その時の3年生の声と言ったらどれだけ大きいことか。

我ながらびっくりするくらいの声が出た。 そして周りには引かれている。

な、ななな

菊に友達が

あの、菊に?

あの1年生のことはよーく知っている。

この学校の、この世界の誰よりもと言っていいくらいには。

自称できてしまうほどの知り合いに友達らしきものが出来ている。

そんな王耀は心底びっくりしている模様。

王耀

菊に友達ができたあるううう

そのまま教室に飛び込みかけたが、自分は3年生であり相手は1年生なのだと思いとどまった。

王耀

そうだったある、我3年生あるよ……

老師うるさいヨ

王耀

ごめんある〜!
でも少しだけ

それじゃあ周りの人に迷惑的な?

王耀

う、うう

引き連れていた弟子達になんともまあ色々言われる。仕方がない、いつもの事だ。

王耀

でも〜

ぐぬぬと声を出し教室に戻ることにした。

本当は驚きすぎて今すぐにでも事情を聞きたい。

でも彼に話してはいけない。 仲良くしたい、そう思ってるはずなのに、彼はずっと過去を引き摺って自分に話そうとはしない。

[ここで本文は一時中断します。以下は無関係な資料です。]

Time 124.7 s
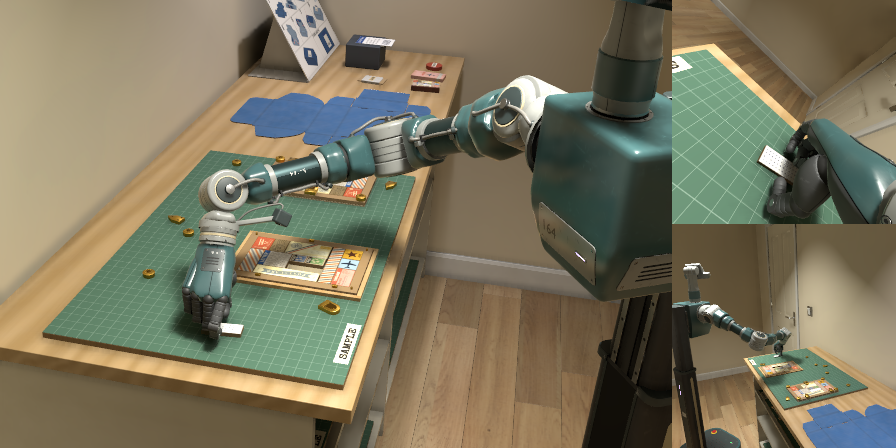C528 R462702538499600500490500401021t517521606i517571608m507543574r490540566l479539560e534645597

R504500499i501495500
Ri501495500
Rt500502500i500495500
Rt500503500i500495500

もう気にしてない、といえば少し嘘になるかもしれない。それでもまた2人で。

仲良くしたい。 話したい。

それでも彼の嫌がることはしたくない。

王耀

そうね、早く教室戻るある

我ながら本当に寂しそうな細い声だった。

本田菊

あ、あ、ああああああ!!

フェリシアーノ・ヴァルガス

え!?なに!?

本田菊

は、初めてなんですよ!?

抱きしめられたことによって大声を上げてしまう。 自分に注目が集まってるのもお構い無しにフェリシアーノに話しかける。

フェリシアーノ・ヴァルガス

え?え??

だからどうしたと言わんばかりにクエスチョンマークを浮かべた表情。

本田菊

は、離してくださいっ!!!

フェリシアーノの胸元をグッと押しハグを辞めさせようとするが緊張してか上手く力が入らず押せない。

フェリシアーノ・ヴァルガス

うわ!菊結構力強いね!?

本田菊

え!?ええまあ多少鍛えてましたので!?

混乱により変な会話が続いた。

後にHRが始まり、やっとのことで離して貰えたと思っていた。

思っていただけだった。

本田菊

フェ、フェリシアーノくん!

フェリシアーノ・ヴァルガス

何〜?菊

ずっと抱きしめられている。心底懐かれているのだろうが、とても恥ずかしい。

本田菊

その、なんと言いますか

本田菊

仲良しの証と言いましてもこれは

フェリシアーノ・ヴァルガス

えーー!だから!イタリアでは普通の挨拶だよ!!

本田菊

でもその日本の文化とは違いますし

あたふたしながとにかく離してもらいたいという説明をする。

フェリシアーノ・ヴァルガス

ヴェ〜、菊はハグするの嫌いなの〜?

本田菊

ち、違います!照れくさいのであって

フェリシアーノ・ヴァルガス

うーん?

本田菊

とにかく!慣れていないのです

やっとのことで離してもらったが、今度はうーんと悩んだ顔をしている。

かと思えばぱっ!と何か思いついたような顔で話しかけてきた。

フェリシアーノ・ヴァルガス

ねぇねぇ

正直嫌な予感しかしない。

本田菊

なんです?

返事をしてしまった。

フェリシアーノ・ヴァルガス

菊が慣れればいいんだよ!

フェリシアーノ・ヴァルガス

これから猛特訓!よーし!やるぞー!!

嫌な予感は的中しフェリシアーノはなぜだか勝手に盛りあがっている。

本田菊

え、えええ!

本田菊

いいなんて一言もっ!

フェリシアーノ・ヴァルガス

ダメなの?

しょんぼりとした顔で見つめられる。

本田菊

(あああ、良くないですよフェリシアーノくん!そういうのカマトトって言うんです!)

本田菊

(私はそういう顔に弱いのですよ)

本当に友達になったばっかりには思えない。 なんだかフェリシアーノくんにリードされている感じだ。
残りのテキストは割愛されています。